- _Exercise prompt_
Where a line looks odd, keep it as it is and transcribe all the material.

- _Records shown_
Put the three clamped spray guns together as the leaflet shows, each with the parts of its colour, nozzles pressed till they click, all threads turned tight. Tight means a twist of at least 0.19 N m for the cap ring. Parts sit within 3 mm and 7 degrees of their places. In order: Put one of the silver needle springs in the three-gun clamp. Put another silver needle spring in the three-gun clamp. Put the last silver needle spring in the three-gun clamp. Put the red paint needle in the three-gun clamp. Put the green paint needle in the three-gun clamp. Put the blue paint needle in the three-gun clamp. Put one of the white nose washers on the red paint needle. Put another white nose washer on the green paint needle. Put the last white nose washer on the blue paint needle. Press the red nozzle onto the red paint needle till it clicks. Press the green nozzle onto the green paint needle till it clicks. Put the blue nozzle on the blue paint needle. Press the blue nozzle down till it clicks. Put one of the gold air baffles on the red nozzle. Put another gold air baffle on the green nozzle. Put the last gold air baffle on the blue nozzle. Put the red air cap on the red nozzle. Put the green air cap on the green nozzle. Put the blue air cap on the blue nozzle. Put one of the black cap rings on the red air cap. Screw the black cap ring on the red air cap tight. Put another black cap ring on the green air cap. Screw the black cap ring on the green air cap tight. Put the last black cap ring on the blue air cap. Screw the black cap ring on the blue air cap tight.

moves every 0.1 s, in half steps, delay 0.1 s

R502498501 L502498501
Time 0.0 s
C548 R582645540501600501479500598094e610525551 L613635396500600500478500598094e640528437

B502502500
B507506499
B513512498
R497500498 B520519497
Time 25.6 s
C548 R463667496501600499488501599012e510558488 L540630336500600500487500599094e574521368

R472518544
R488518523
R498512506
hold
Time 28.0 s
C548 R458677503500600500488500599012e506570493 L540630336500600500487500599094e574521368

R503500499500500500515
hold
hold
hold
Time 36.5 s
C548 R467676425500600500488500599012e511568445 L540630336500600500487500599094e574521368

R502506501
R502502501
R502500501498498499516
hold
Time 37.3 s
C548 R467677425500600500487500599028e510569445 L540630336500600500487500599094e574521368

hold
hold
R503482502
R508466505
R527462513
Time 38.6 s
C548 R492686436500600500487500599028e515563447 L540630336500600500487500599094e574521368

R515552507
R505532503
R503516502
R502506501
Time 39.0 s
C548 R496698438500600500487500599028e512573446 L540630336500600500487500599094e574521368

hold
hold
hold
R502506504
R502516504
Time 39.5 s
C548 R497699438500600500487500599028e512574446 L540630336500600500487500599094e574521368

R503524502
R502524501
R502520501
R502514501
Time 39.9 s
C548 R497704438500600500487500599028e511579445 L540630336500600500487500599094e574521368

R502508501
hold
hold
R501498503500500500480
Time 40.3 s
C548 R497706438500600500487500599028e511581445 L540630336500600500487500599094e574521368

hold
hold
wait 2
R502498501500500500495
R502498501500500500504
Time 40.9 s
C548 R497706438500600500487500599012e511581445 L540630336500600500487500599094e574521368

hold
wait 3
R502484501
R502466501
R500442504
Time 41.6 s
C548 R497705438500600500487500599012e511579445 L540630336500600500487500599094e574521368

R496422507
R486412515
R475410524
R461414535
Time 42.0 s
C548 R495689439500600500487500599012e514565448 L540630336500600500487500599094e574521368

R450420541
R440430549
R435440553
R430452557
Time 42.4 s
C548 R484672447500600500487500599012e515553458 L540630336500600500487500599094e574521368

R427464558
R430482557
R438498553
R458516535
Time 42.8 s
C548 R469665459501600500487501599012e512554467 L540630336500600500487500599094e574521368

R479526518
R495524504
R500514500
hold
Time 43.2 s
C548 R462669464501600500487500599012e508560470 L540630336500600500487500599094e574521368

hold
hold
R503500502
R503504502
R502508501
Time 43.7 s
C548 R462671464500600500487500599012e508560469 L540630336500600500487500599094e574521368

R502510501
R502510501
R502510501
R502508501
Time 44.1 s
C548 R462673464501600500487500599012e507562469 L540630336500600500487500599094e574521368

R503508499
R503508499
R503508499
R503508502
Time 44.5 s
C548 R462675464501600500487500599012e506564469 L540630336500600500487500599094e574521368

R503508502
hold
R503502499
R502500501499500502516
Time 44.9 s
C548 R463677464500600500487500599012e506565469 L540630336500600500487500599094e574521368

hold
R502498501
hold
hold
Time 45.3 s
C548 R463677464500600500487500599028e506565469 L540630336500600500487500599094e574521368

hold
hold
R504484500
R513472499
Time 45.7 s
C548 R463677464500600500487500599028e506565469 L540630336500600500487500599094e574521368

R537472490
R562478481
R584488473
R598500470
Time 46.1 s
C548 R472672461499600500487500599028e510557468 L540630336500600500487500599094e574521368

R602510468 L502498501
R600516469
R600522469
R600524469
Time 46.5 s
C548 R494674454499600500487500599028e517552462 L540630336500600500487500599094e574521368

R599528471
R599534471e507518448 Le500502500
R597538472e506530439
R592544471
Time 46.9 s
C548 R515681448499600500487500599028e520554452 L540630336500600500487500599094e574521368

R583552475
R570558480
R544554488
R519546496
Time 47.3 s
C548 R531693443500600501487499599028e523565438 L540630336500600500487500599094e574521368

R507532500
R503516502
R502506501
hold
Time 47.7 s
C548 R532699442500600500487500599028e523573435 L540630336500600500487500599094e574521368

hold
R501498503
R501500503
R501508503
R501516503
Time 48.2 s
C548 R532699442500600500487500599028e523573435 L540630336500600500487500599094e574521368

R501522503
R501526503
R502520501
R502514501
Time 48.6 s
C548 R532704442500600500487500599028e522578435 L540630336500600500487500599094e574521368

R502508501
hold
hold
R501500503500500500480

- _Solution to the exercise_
Put the three clamped spray guns together as the leaflet shows, each with the parts of its colour, nozzles pressed till they click, all threads turned tight. Tight means a twist of at least 0.19 N m for the cap ring. Parts sit within 3 mm and 7 degrees of their places. In order: Put one of the silver needle springs in the three-gun clamp. Put another silver needle spring in the three-gun clamp. Put the last silver needle spring in the three-gun clamp. Put the red paint needle in the three-gun clamp. Put the green paint needle in the three-gun clamp. Put the blue paint needle in the three-gun clamp. Put one of the white nose washers on the red paint needle. Put another white nose washer on the green paint needle. Put the last white nose washer on the blue paint needle. Press the red nozzle onto the red paint needle till it clicks. Press the green nozzle onto the green paint needle till it clicks. Put the blue nozzle on the blue paint needle. Press the blue nozzle down till it clicks. Put one of the gold air baffles on the red nozzle. Put another gold air baffle on the green nozzle. Put the last gold air baffle on the blue nozzle. Put the red air cap on the red nozzle. Put the green air cap on the green nozzle. Put the blue air cap on the blue nozzle. Put one of the black cap rings on the red air cap. Screw the black cap ring on the red air cap tight. Put another black cap ring on the green air cap. Screw the black cap ring on the green air cap tight. Put the last black cap ring on the blue air cap. Screw the black cap ring on the blue air cap tight.

moves every 0.1 s, in half steps, delay 0.1 s

R502498501 L502498501
Time 0.0 s
C548 R582645540501600501479500598094e610525551 L613635396500600500478500598094e640528437

B502502500
B507506499
B513512498
R497500498 B520519497
Time 25.6 s
C548 R463667496501600499488501599012e510558488 L540630336500600500487500599094e574521368

R472518544
R488518523
R498512506
hold
Time 28.0 s
C548 R458677503500600500488500599012e506570493 L540630336500600500487500599094e574521368

R503500499500500500515
hold
hold
hold
Time 36.5 s
C548 R467676425500600500488500599012e511568445 L540630336500600500487500599094e574521368

R502506501
R502502501
R502500501498498499516
hold
Time 37.3 s
C548 R467677425500600500487500599028e510569445 L540630336500600500487500599094e574521368

hold
hold
R503482502
R508466505
R527462513
Time 38.6 s
C548 R492686436500600500487500599028e515563447 L540630336500600500487500599094e574521368

R515552507
R505532503
R503516502
R502506501
Time 39.0 s
C548 R496698438500600500487500599028e512573446 L540630336500600500487500599094e574521368

hold
hold
hold
R502506504
R502516504
Time 39.5 s
C548 R497699438500600500487500599028e512574446 L540630336500600500487500599094e574521368

R503524502
R502524501
R502520501
R502514501
Time 39.9 s
C548 R497704438500600500487500599028e511579445 L540630336500600500487500599094e574521368

R502508501
hold
hold
R501498503500500500480
Time 40.3 s
C548 R497706438500600500487500599028e511581445 L540630336500600500487500599094e574521368

hold
hold
wait 2
R502498501500500500495
R502498501500500500504
Time 40.9 s
C548 R497706438500600500487500599012e511581445 L540630336500600500487500599094e574521368

hold
wait 3
R502484501
R502466501
R500442504
Time 41.6 s
C548 R497705438500600500487500599012e511579445 L540630336500600500487500599094e574521368

R496422507
R486412515
R475410524
R461414535
Time 42.0 s
C548 R495689439500600500487500599012e514565448 L540630336500600500487500599094e574521368

R450420541
R440430549
R435440553
R430452557
Time 42.4 s
C548 R484672447500600500487500599012e515553458 L540630336500600500487500599094e574521368

R427464558
R430482557
R438498553
R458516535
Time 42.8 s
C548 R469665459501600500487501599012e512554467 L540630336500600500487500599094e574521368

R479526518
R495524504
R500514500
hold
Time 43.2 s
C548 R462669464501600500487500599012e508560470 L540630336500600500487500599094e574521368

hold
hold
R503500502
R503504502
R502508501
Time 43.7 s
C548 R462671464500600500487500599012e508560469 L540630336500600500487500599094e574521368

R502510501
R502510501
R502510501
R502508501
Time 44.1 s
C548 R462673464501600500487500599012e507562469 L540630336500600500487500599094e574521368

R503508499
R503508499
R503508499
R503508502
Time 44.5 s
C548 R462675464501600500487500599012e506564469 L540630336500600500487500599094e574521368

R503508502
hold
R503502499
R502500501499500502516
Time 44.9 s
C548 R463677464500600500487500599012e506565469 L540630336500600500487500599094e574521368

hold
R502498501
hold
hold
Time 45.3 s
C548 R463677464500600500487500599028e506565469 L540630336500600500487500599094e574521368

hold
hold
R504484500
R513472499
Time 45.7 s
C548 R463677464500600500487500599028e506565469 L540630336500600500487500599094e574521368

R537472490
R562478481
R584488473
R598500470
Time 46.1 s
C548 R472672461499600500487500599028e510557468 L540630336500600500487500599094e574521368

R602510468 L502498501
R600516469
R600522469
R600524469
Time 46.5 s
C548 R494674454499600500487500599028e517552462 L540630336500600500487500599094e574521368

R599528471
R599534471e507518448 Le500502500
R597538472e506530439
R592544471
Time 46.9 s
C548 R515681448499600500487500599028e520554452 L540630336500600500487500599094e574521368

R583552475
R570558480
R544554488
R519546496
Time 47.3 s
C548 R531693443500600501487499599028e523565438 L540630336500600500487500599094e574521368

R507532500
R503516502
R502506501
hold
Time 47.7 s
C548 R532699442500600500487500599028e523573435 L540630336500600500487500599094e574521368

hold
R501498503
R501500503
R501508503
R501516503
Time 48.2 s
C548 R532699442500600500487500599028e523573435 L540630336500600500487500599094e574521368

R501522503
R501526503
R502520501
R502514501
Time 48.6 s
C548 R532704442500600500487500599028e522578435 L540630336500600500487500599094e574521368

R502508501
hold
hold
R501500503500500500480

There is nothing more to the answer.